To: Return to Sender who wrote (7385)12/3/2002 8:53:51 AM
From: Return to Sender  Read Replies (1) | Respond to of 95487
 
From Briefing.com: AOL's disappointing guidance is leading the news, with a Barclays profit warning and a Merrill reduction in its model portfolio equity weighting also weighing on the broad market.

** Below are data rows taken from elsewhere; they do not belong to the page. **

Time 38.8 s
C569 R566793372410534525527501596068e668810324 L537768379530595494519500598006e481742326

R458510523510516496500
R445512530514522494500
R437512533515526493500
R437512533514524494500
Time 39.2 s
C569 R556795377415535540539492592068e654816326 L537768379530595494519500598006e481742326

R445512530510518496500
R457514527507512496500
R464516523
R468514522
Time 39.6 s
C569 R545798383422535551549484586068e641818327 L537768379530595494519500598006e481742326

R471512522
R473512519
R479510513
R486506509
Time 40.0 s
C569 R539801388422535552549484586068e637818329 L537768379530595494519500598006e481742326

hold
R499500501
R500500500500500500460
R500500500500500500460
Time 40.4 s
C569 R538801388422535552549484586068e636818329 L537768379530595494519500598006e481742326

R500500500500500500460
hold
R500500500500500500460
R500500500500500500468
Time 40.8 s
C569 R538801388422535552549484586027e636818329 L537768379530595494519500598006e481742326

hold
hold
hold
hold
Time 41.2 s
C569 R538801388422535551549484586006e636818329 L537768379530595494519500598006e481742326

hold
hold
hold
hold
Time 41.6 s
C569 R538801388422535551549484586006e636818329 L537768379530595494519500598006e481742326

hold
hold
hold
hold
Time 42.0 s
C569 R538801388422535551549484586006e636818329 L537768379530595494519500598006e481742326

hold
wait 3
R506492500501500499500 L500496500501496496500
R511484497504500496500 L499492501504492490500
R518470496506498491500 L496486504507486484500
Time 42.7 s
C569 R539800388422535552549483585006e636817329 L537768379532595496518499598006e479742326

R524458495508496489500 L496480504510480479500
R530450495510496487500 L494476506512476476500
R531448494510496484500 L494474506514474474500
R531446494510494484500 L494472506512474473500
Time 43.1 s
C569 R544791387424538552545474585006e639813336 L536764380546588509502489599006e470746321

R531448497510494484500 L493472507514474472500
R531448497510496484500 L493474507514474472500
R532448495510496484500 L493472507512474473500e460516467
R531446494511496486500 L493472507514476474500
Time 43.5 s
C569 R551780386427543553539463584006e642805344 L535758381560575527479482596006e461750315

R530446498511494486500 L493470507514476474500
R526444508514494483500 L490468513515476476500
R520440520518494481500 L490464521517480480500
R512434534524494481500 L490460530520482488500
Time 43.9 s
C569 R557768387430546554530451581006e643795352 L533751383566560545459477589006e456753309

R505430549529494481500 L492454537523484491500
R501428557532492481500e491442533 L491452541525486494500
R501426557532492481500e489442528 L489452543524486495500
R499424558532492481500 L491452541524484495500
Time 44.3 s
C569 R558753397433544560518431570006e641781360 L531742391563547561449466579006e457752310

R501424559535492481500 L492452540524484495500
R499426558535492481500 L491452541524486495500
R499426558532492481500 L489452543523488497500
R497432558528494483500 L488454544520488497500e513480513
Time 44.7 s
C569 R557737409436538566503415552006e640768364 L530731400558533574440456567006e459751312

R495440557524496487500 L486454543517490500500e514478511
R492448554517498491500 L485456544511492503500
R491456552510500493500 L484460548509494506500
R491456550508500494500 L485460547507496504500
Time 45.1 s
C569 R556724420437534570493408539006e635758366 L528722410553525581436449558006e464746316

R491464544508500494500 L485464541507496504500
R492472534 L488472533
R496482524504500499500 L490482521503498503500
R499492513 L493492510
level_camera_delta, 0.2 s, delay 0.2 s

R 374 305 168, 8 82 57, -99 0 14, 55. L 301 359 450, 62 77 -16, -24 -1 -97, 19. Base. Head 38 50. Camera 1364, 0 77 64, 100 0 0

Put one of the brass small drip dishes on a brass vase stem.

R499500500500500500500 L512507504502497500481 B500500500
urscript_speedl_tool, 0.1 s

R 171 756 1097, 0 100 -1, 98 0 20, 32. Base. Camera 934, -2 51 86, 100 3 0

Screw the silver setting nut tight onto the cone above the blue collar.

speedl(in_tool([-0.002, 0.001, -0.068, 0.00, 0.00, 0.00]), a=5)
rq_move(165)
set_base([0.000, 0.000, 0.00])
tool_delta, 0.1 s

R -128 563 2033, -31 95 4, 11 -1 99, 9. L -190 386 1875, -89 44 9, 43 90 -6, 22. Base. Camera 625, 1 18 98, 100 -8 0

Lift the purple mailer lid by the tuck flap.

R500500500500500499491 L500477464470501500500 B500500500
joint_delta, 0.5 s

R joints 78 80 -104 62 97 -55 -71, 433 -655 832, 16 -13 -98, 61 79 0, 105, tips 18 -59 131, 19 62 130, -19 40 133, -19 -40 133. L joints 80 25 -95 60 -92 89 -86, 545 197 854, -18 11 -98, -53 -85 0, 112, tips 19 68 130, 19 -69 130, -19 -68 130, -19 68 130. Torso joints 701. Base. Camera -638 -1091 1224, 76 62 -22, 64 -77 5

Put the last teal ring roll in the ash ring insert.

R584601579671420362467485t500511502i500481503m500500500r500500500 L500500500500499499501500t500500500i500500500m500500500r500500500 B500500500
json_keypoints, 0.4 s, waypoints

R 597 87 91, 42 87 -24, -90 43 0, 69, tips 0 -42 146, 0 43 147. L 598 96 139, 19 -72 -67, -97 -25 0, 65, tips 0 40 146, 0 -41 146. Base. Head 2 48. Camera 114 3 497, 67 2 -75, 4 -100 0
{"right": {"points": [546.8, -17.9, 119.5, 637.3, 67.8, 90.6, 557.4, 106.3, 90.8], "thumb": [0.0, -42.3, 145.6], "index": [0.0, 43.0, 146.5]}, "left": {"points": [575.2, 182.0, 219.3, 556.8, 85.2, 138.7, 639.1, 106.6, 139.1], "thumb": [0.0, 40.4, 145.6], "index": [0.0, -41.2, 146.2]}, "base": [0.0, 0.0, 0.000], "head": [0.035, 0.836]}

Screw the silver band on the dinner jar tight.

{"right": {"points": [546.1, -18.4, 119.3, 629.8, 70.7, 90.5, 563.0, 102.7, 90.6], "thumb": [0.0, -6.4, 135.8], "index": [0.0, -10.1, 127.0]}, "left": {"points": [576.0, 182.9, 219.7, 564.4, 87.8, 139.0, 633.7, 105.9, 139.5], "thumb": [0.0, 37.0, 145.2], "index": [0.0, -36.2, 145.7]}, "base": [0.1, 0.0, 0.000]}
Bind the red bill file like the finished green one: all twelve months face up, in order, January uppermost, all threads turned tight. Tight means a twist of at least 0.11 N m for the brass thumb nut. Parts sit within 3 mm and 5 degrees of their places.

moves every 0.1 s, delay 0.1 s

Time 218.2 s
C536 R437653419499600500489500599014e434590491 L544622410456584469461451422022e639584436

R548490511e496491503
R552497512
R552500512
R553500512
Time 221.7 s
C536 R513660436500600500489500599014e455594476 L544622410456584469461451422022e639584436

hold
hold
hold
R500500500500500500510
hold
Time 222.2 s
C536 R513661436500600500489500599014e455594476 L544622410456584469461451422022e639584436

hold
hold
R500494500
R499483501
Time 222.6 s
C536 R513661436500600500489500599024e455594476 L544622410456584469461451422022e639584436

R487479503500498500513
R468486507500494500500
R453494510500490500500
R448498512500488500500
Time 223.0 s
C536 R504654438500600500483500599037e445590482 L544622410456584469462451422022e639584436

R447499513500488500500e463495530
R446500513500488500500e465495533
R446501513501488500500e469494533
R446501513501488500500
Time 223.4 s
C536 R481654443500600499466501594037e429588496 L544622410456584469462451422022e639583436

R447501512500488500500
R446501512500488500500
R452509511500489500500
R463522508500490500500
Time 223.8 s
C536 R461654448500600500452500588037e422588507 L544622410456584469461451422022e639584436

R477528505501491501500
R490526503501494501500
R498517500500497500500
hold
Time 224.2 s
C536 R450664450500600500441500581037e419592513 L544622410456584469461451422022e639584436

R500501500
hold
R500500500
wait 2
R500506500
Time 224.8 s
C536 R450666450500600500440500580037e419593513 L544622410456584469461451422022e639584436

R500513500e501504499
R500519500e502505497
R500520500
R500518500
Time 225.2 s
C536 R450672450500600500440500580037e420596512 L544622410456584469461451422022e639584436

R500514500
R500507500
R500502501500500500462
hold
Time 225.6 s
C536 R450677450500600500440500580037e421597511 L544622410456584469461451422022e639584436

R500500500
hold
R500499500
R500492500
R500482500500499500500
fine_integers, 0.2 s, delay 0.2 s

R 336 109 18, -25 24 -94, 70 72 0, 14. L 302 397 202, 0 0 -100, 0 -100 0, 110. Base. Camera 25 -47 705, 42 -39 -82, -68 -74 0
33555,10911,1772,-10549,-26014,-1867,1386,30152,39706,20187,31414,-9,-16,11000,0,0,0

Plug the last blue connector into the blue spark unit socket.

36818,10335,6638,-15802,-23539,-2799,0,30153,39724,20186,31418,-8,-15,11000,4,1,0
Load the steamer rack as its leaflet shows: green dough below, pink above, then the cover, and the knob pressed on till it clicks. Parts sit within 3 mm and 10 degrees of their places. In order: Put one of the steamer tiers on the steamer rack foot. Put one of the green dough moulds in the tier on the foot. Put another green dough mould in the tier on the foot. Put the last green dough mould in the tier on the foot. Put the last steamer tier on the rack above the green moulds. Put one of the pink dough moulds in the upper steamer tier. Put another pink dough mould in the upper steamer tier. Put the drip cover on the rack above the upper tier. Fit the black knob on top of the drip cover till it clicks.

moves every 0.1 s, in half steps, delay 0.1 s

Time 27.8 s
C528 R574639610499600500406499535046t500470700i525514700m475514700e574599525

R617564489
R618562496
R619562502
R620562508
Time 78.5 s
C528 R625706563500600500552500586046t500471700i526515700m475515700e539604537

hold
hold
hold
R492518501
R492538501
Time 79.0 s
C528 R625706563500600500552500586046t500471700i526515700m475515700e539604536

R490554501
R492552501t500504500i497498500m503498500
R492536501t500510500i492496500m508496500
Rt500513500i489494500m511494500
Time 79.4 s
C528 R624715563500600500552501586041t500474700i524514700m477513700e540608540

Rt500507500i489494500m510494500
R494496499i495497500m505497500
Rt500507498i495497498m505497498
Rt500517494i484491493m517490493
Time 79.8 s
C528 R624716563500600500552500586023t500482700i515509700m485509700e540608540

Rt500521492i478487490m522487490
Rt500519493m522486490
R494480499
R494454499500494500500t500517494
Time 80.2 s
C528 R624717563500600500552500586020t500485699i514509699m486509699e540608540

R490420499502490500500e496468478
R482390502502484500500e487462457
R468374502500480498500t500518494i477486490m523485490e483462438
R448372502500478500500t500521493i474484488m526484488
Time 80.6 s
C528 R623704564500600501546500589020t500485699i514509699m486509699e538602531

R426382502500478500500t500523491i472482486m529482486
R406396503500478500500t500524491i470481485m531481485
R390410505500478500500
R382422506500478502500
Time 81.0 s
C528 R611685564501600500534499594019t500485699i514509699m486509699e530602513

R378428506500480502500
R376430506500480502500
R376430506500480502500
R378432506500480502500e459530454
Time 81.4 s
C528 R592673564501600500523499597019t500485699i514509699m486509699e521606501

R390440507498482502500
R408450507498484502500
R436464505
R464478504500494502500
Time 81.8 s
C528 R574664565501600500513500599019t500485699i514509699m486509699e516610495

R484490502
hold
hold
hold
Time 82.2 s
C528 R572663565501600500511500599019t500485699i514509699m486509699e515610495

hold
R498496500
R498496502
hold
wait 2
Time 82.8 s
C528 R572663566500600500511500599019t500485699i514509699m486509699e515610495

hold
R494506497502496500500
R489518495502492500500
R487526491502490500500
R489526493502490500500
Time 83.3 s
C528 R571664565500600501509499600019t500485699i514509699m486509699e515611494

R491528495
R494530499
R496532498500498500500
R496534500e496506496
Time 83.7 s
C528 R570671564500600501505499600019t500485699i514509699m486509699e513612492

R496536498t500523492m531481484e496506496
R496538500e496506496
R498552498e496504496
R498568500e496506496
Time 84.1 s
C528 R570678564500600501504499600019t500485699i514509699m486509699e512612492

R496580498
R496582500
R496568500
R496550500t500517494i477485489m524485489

The tech news is mostly positive - TXN and CTXS guiding up, B of A sees CSCO quarter tracking above guidance.

RFMD RF Micro Device upgraded at WR Hambrecht (12.79) WR Hambrecht upgrades to Buy from Hold based on a more positive outlook on 2003 handset growth of 10-15% in conjunction with the co's growth prospects in WLAN and CDMA. Price target is $17.

7:48AM Numerical Tech cut to Mkt Perform at Adams Harkness following CEO resignation (NMTC) 5.49:

7:45AM Ciena: optical switching market may be picking up - Deutsche (CIEN) 6.62: Deutsche Securities says that recent conversations with industry contacts suggest that there is a significant amount of mkt activity around optical switching products, which is incrementally positive for CIEN; RFPs seem to be underway at VZ, FON, British Telecom, DT, Telecom Italia, FTE, and Telefonica, and firm expects many of these deals to be awarded over the next several months. Maintains Hold on CIEN due to valuation.

7:40AM Oak Tech upgraded at Adams Harkness (OAKT) 3.30: Adams Harkness upgrades to Buy from Mkt Perform based on the co's prospects within the emerging digital TV and imaging mkts, anticipated restructuring within its optical division, and the increased valuations within the multimedia IC group overall.

7:11AM AOL Time Warner faces risks in broadband strategy - WSJ (AOL) 16.57: -- Update -- The Wall Street Journal's "Heard on the Street column" reports that AOL faces significant risks in its new broadband strategy, as competitor ELNK's so-far unprofitable broadband rollout indicates; in addition, AOL's existing dial-up customers will continue to face competition from low-priced offerings from co's such as UNTD; AOL is expected to reveal the strategy today.

7:06AM AOL Time Warner sees 15-25% EBITDA decline for online unit in 2003 (AOL) 16.57: Company sees full year EBITDA growth at the low end of the 5-9% range with revenues in the 5-8% range. America Online division reaffirms its 2002 guidance of $8.8-9.0 bln in revenues and $1.7-1.8 bln EBITDA; but sets 2003 guidance for the unit of flat revenues but a 15-25% decline in EBITDA due to a decline in high margin advertising and commerce revenues.